Notre Dame du Port : entre arkose et nombre d’or
Fiche du : 01/03/1997
Le « Portus » était l’endroit où l’on « apportait » les marchandises et où se tenait le marché. C’est l’origine du nom de Notre-Dame du Port, qui s’est tout de même d’abord appelée Sainte Marie Principale, parce que le comte qui habitait le château voisin, se nommait le « princepts » (le premier).

Le clocher et l’abside de Notre-Dame du Port en 1830 (lithographie de Engelmann).

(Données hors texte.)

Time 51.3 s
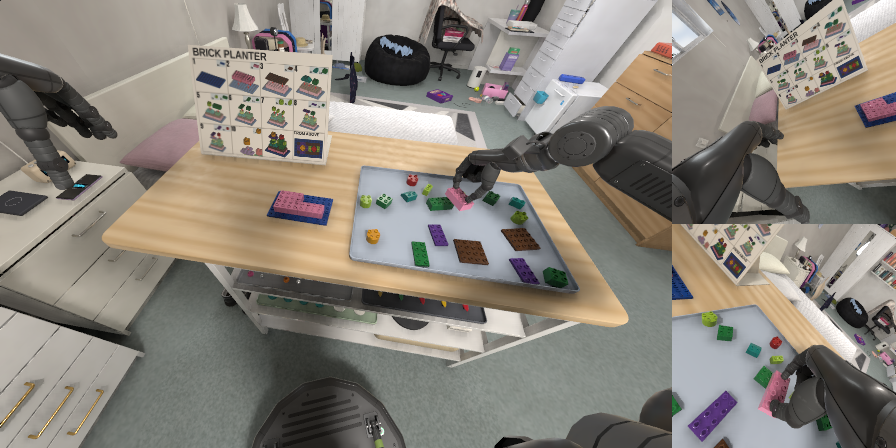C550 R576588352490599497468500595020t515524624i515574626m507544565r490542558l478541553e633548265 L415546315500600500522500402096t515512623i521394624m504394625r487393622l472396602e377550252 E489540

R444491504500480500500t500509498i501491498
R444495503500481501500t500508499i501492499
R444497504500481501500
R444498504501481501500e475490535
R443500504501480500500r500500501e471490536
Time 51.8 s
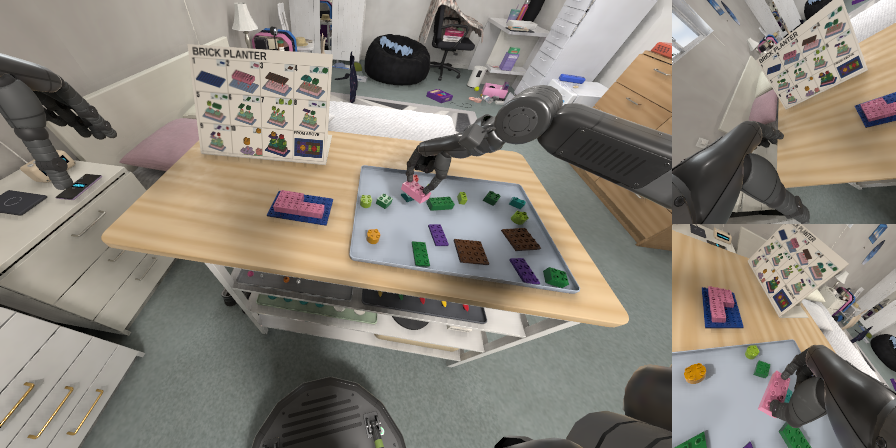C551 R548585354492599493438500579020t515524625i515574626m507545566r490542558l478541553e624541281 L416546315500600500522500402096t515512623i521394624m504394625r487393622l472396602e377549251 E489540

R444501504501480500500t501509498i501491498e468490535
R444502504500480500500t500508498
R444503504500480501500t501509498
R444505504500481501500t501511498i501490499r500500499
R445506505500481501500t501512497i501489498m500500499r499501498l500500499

Au VIe siècle, une première église est édifiée en l’honneur de la Vierge Marie. Détruite par les Normands au IXe siècle, elle est restaurée peu après et servira se base à l’église romane actuelle construite au XIIe siècle. La surprenante unité des matériaux, du plan et du style (les grandes églises du Moyen Âge s’édifiaient sur de nombreuses années, voire des siècles, ce qui entraînait des ruptures architecturales) laisse penser qu’elle fut construite d’un seul tenant. Réalisé en arkose blonde – les carrières de Volvic ne furent ouvertes qu’à la fin du XIIe siècle, l’édifice s’élève selon des proportions exceptionnellement harmonieuses. Guy Mourlevat a vu là (et l’a vérifié par de nombreuses mesures tant en plan qu’en élévation) une application du mystérieux « nombre d’Or », cette proportion idéale chargée d’un potentiel symbolique, esthétique et mystique. En 1478, un violent tremblement de terre détruisit le clocher du transept qui n’est reconstruit qu’en 1843 en même temps que l’on remplaça les tuiles du toit par des dalles de Volvic. Un déplorable clocher en lave avait déjà été élevé au-dessus du narthex entre 1823 et 1825. Quant aux pierres multicolores formant la marqueterie du revêtement visible au chevet de l’église, ce ne sont pas des marbres venus de loin comme on en employait aux temps mérovingiens, mais des matériaux trouvés sur place : grès, laves, scories noires ou rougeâtres. Alliées aux damiers superposés, aux modillons qui soutiennent les corniches, elles constituent un décor inspiré de Rome, de Syrie et de l’Espagne musulmane, rappelant notamment celui de la mosquée de Cordoue antérieure de 400 ans aux églises romanes d’Auvergne. Depuis sa fondation, Notre Dame du Port n’a pas cessé de recevoir les hommages des habitants de Clermont comme des pèlerins étrangers. La tradition de la procession du premier dimanche suivant le 15 mai remonte à 1614 lorsque 8000 personnes décidèrent d’organiser une procession le jour de l’Ascension, après un hiver désastreux. L’année 1615 apporta une telle abondance de blé et de vin que le 15 mai fut déclaré fête solennelle et chômée.
D’importants travaux de rénovation de l’édifice sont en cours et on peut apprécier ceux réalisés à l’extérieur (notamment le chevet) à partir d’un belvédère accessible librement de juin à septembre et sur demande pour les groupes à l’office du Tourisme aux autres périodes. Fléchage à partir du parvis.
L’intérieur sera fermé au public à partir de septembre 2006 pour des travaux importants de remise dans l’état où elle était en 1900, avec toutes ses couleurs d’origine. Pendant au moins deux ans, il faudra se contenter d’une visite virtuelle à travers une exposition présentée dans une boutique de la rue du Port.